The IRS has had a policy for many years that if a taxpayer cannot pay their tax bill, they would file a federal tax lien to protect the government’s interest.
In many cases the IRS was aware the lien would never be paid off and that they would hurt the taxpayers credit and their ability to secure loans in the future.
Since a federal tax lien is good for a ten year period of time, what the IRS does by filing it is totally cripple the taxpayer’s ability to borrow money in the future because their credit was ruined from the filing.

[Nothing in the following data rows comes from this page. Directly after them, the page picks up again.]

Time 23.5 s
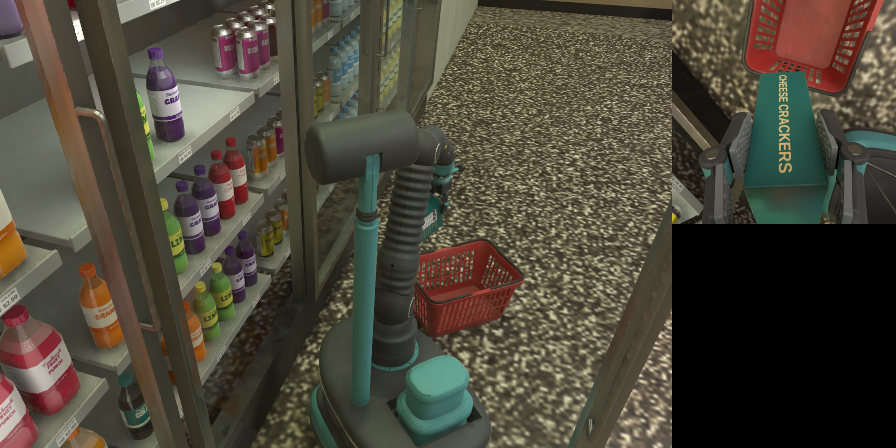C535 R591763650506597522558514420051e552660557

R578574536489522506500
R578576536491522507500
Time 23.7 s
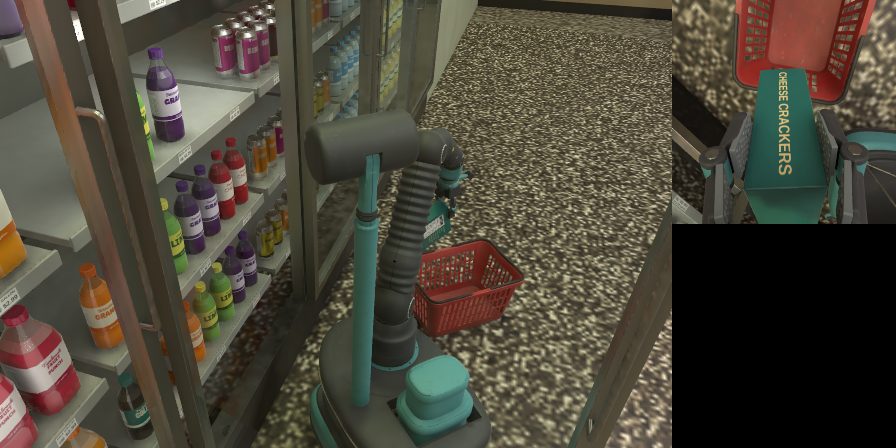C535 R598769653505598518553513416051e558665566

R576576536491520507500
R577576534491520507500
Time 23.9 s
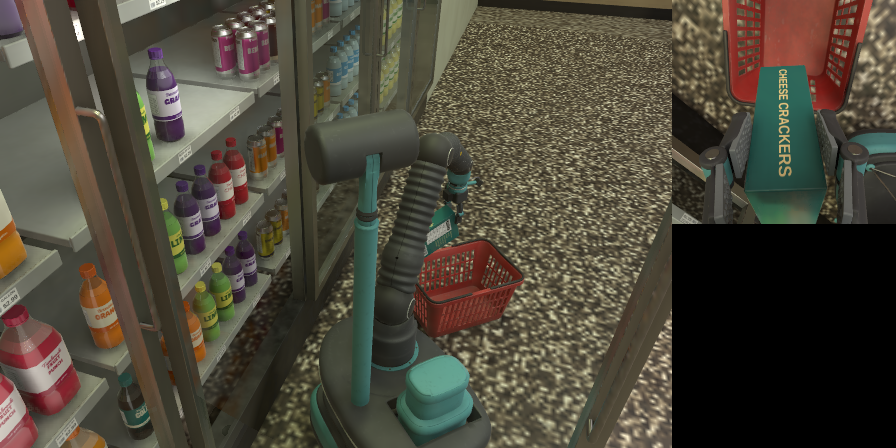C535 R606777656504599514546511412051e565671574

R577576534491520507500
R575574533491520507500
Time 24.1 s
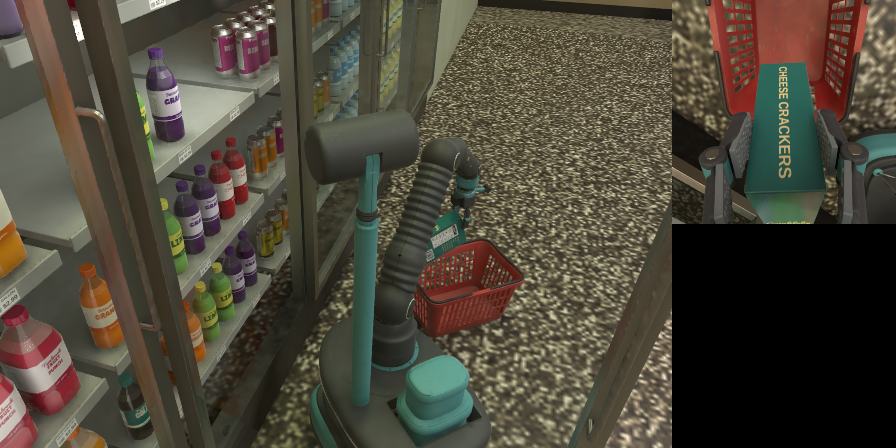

For years, Nina Olsen the National Taxpayers Advocate, has been highlighting this issue in her National report to Congress. Here is her latest finding:
” Over the past seven years, the IRS has filed more than five million tax liens. The report says that despite the high unemployment rate and the unusually large number of Americans who are experiencing financial difficulties, the IRS is continuing to ramp up the number of tax liens it files each year. The 1.1 million liens filed in FY 2010 compare with 168,000 in FY 1999, an increase of 550 percent. Notably, over the same period that lien filings have increased by 550 percent, annual revenue collected by the IRS’s Collection function on an inflation-adjusted basis has remained flat. By filing a lien against a taxpayer with no money and no assets, the IRS often collects nothing, yet it inflicts long-term harm on the taxpayer by making it harder for him to get back on his feet when he does get a job,”
Olson closed her remarks saying that this practice is “unacceptable.”
It is possible to file a Collection Due Process Proceeding. At those hearings the taxpayer may be successful in requesting from the IRS the non-filing of the Federal Tax Liens because it would defeat the purpose of being able to pay the IRS back in the future.